MATERIALS AND METHODS

Cells

Primary human umbilical vein endothelial cells (HUVECs) were obtained from LONZA and authenticated by FACS analysis with an anti-CD31 mAb and throughout the culture by assessment of typical morphology by the investigators. Mycoplasmanegative cultures were ensured by weekly tests. Cells were cultured in EGMTM-2 Endothelial Cell Growth Medium-2 (LONZA) and maintained in a humidified atmosphere at 37°C and 5% CO2.

Monoclonal antibody

Female BALB/c mice were fourfold injected with 8 x 10 ⁶ cultured HUVEC released from the substrate by using detaching buffer (10 mM EDTA in PBS) and resuspended as single cells in PBS. Immune spleen cells were fused with X63-Ag8 myeloma cells. 1021 hybridomas were screened for their ability to produce mAbs that bind endothelial cell surface antigens by flow cytometry. Briefly, after non-enzymatic detachment, HUVECs were incubated in PBS containing 5% fetal bovine serum to block unspecific binding and labeled with primary antibodies diluted in PBS containing 1% bovine serum albumin (BSA). Staining was revealed using anti-mouse conjugated secondary antibodies. Next, positive mAbs were selected for their ability to not recognize antigens expressed on the surface of human epithelial HEK-293 cells. Data acquisition and analysis were performed in a Becton Dickinson FACS Calibur flow cytometer using CellQuest software. 61 different antibodies that recognized endothelial surface molecules were purified by affinity chromatography with HiTrap Protein G columns (GE Healthcare) and used in inhibition assays.

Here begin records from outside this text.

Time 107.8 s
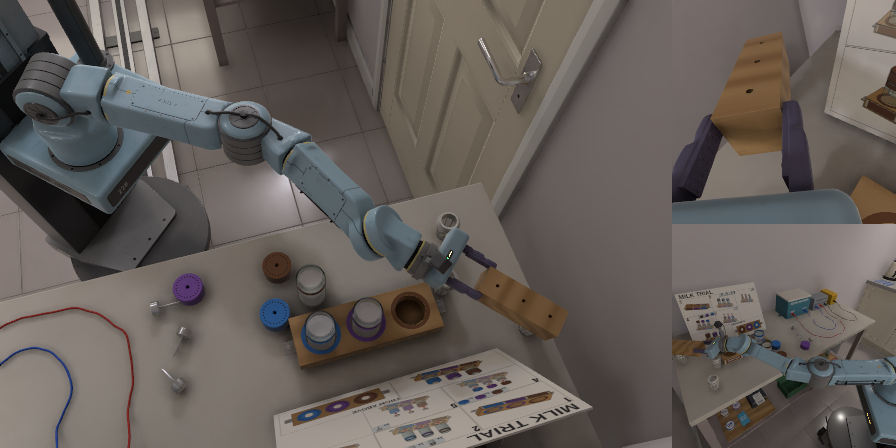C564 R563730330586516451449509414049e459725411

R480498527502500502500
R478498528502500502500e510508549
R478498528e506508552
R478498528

The cDNA sequence of the immunoglobulin genes of the 4E1 monoclonal antibody was determined and is shown above (light chain: SEQ ID No: 3 and heavy chain: SEQ ID No: 4).

Moreover, the protein sequences of the heavy and light chain (VDJ or VJ domain, without constant domain) of 4E1 were determined (SEQ ID No: 2 and SEQ ID No: 1) and the CDR sequences of 4E1 according to the Chothia nomenclature deduced. The CDR Sequences of 4E1 are: KASQSVDYDGDSYMN (LCDR1 ; SEQ ID No: 5), AASNLES (LCDR2; SEQ ID No: 6), QQNNEDPRT (LCDR3; SEQ ID No: 7), GYTFASY (HCDR1 ; SEQ ID No: 8), YPGNGD (HCDR2; SEQ ID No: 9), and LDWYFDL (HCDR3; SEQ ID No: 10). mAb 4E1 is of the IgG 1 k chain isotype.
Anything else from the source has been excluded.